那一瞬间,安吉拉浑身的戾气,化作了一阵无法控制的战慄。
那是从灵魂深处泛起的酥麻。
她感觉自己的心臟漏跳了一拍。
“主……主人?”她的声音里带著一丝茫然,像个做错事的孩子。
“刚才的表演很精彩,我很满意。”
姜默看著她,嘴角露出一抹极淡的笑意。
那笑容里没有责备,只有一种上位者对下属的讚赏。
那是对她刚才手刃主教、打破心魔的肯定。
“但是,还没有到谢幕的时候。”姜默的声音低沉而富有磁性。
“观眾还没走完,怎么能提前退场呢?”
他说著缓缓弯下腰。
从地上那个已经被打成筛子、面目全非的主教尸体旁,捡起了一把掉落的战术手枪。
姜默倒转枪柄,將枪递向安吉拉。
“既然他们这么想看。

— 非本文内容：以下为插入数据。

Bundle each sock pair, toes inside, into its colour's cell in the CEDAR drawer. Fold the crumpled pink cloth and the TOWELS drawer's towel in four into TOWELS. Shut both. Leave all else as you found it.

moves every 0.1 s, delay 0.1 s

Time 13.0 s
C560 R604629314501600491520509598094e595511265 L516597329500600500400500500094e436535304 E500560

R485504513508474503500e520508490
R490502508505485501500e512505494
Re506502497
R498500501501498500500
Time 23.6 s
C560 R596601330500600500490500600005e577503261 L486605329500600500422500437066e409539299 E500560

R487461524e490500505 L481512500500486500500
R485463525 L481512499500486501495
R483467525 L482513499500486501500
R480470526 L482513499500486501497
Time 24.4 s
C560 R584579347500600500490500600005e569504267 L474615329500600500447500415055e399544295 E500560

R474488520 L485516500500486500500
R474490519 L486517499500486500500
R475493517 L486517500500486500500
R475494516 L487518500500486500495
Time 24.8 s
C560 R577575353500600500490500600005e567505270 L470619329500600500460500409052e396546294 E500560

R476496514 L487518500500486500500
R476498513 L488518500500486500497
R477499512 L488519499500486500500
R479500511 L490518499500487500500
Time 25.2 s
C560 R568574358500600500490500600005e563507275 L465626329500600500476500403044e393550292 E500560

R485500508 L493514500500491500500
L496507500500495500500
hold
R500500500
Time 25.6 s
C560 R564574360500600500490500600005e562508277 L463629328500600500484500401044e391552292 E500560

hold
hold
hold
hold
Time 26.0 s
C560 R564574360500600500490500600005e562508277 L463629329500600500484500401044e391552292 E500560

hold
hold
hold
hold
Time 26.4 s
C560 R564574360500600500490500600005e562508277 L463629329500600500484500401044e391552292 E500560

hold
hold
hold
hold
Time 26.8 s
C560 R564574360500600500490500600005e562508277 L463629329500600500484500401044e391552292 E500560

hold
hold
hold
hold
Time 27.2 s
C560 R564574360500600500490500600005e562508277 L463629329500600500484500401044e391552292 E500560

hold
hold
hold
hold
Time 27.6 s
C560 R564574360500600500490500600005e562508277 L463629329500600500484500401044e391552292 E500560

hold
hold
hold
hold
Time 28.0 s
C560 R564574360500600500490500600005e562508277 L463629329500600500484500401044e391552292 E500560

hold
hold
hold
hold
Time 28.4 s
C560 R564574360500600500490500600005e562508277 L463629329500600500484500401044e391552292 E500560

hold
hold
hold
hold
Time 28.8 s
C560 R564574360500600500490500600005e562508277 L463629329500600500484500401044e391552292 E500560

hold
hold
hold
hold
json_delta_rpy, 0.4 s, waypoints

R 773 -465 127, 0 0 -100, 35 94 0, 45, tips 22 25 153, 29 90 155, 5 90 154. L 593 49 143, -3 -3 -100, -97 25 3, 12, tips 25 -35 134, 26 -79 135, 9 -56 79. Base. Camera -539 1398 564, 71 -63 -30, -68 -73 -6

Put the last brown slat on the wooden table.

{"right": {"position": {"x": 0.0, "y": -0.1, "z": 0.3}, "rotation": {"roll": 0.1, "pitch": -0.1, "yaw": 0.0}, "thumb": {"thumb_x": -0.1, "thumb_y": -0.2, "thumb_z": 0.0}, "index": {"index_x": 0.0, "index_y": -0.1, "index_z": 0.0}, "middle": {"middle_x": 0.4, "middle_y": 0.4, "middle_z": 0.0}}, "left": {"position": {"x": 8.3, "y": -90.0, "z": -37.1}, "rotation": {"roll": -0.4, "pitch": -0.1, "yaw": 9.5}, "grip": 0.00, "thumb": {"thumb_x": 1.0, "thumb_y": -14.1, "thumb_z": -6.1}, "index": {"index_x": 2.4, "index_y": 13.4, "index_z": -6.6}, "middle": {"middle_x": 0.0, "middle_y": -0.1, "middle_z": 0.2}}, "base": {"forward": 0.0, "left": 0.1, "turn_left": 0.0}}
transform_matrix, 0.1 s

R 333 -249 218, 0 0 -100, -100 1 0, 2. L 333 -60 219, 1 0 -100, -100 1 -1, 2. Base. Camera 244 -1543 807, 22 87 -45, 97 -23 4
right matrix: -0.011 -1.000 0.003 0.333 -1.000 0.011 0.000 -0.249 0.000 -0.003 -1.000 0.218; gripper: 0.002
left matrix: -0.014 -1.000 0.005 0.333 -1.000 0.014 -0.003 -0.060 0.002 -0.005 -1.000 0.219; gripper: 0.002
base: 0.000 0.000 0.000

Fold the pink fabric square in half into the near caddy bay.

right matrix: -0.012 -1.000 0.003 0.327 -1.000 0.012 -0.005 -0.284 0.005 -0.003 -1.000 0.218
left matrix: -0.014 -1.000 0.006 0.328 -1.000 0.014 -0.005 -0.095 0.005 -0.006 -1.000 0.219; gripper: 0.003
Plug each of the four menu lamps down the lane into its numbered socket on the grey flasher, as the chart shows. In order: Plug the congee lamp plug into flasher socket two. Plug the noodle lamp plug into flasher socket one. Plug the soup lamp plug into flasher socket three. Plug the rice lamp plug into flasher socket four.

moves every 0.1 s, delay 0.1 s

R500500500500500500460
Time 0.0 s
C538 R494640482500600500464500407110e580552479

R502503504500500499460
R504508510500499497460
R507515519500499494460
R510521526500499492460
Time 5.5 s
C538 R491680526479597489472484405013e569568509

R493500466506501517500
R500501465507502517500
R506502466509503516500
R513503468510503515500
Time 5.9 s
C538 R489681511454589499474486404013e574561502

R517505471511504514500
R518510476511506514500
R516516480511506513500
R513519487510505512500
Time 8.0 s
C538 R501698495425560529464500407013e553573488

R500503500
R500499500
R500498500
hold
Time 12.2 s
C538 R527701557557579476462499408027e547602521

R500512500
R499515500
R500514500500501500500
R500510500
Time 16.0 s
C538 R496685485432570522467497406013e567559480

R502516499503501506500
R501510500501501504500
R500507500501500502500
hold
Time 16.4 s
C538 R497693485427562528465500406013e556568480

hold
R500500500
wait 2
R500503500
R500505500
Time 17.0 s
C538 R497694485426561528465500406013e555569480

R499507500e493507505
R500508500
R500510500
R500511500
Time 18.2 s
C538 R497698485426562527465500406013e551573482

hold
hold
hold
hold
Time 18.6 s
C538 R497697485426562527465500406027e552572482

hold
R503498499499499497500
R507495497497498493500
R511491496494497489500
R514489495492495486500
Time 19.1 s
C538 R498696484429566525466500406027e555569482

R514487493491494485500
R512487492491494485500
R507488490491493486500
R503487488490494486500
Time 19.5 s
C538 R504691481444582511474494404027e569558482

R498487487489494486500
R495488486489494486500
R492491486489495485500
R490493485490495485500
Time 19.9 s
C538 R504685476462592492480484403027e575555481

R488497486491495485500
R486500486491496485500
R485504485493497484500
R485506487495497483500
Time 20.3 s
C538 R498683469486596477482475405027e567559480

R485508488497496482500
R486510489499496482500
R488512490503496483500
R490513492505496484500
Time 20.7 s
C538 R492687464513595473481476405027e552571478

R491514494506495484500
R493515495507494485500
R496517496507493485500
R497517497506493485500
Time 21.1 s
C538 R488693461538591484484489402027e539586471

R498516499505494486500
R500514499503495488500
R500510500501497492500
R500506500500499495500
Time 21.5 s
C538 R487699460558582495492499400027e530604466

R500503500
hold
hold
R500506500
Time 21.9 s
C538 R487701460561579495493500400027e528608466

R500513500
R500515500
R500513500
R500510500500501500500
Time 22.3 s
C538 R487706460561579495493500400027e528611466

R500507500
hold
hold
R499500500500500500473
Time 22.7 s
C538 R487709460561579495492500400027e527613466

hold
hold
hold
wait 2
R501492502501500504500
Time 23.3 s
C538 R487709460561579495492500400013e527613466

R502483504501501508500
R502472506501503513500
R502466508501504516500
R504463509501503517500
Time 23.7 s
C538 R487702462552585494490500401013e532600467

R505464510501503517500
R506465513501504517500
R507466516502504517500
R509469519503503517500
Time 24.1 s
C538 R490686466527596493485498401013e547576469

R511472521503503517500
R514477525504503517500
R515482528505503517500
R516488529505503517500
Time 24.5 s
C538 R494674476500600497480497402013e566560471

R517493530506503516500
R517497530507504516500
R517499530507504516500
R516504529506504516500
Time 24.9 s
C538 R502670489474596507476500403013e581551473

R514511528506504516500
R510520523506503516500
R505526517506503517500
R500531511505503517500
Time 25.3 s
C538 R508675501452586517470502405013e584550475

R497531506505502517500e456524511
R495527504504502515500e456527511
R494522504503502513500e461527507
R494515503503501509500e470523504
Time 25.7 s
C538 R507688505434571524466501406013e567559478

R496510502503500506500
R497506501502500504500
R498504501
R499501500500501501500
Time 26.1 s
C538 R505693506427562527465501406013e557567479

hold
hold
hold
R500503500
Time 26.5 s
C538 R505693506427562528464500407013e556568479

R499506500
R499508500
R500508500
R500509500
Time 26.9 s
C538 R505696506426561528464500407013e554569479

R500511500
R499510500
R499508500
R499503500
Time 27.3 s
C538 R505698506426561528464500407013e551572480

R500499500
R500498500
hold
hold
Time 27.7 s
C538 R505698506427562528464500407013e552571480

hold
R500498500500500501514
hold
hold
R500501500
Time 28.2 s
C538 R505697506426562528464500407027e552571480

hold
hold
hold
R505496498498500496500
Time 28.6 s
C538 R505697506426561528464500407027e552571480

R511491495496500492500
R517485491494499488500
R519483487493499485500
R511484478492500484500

”
姜默的声音里透著一股从容的疯狂。
那是一种將生死置之度外的绝对自信。
“那就给他们一场盛大的谢幕演出。”
“让他们知道,窥视神明的代价,是一场死亡的葬礼。”
安吉拉看著那把枪。
又看了看姜默那双充满了鼓励和掌控欲的眼睛。
她伸出颤抖的手,接过了那把枪。
“是。”
安吉拉的笑容里带著浓重的血腥气,带著对死亡的蔑视。
更带著对姜默绝对的盲从。
“轰——!!!”
就在这时,祈祷室那扇厚重的橡木大门,终於不堪重负。
定向爆破的炸药轰然炸开,巨大的衝击波捲起漫天的木屑、烟尘和碎石。
整面墙壁都在瞬间崩塌。
烟尘未散,无数道刺目的红色雷射瞄准点,已经穿透了灰濛濛的空气。
密密麻麻,如同红色的蜘蛛网,死死地落在两人的身上。
眉心、心臟、咽喉。
所有致命的部位都被红点覆盖。
门外,黑压压的枪口如同钢铁丛林。
只要下一秒枪声响起,两人就会被打成肉泥。
在这生死一线的瞬间,姜默做出了一个让所有人都意想不到的动作。
他微微侧身,单手搂住了安吉拉縴细有力的腰肢。
那是一个標准的、优雅的华尔兹起手式。
他手臂发力,將她拉向自己。
两人的身体紧紧贴合,甚至能感受到彼此胸腔里剧烈的心跳。
这一刻,血腥的祈祷室仿佛变成了维也纳的金色大厅。
“准备好了吗?我的金丝猫。”他在她耳边低语。
温热的气息喷洒在她的颈窝,激起一层细密的鸡皮疙瘩。
安吉拉仰起头,看著这个疯狂的男人。
看著他在无数红外线瞄准点下,依然狂妄如初的脸庞。
她的灵魂在这一刻彻底燃烧。
所有的恐惧、犹豫、不安,统统被焚烧殆尽。
她反手扣住了姜默的手背,手中的枪口已经凭著本能锁定了烟尘中最先露出的那个头盔。
“荣幸之至,主人。”
话音落下的瞬间,姜默的脚尖轻轻一点地面。
“噠噠噠噠噠——!”
密集的子弹如暴雨般倾泻而下,將他们刚才站立的地方打得石屑飞溅。
但两人已经在同一秒动了。
不是逃跑。
而是迎著那漫天的弹雨,发起了一场自杀式的反衝锋。
鲜血在这一刻,真的像玫瑰一样,在枪管中炸开。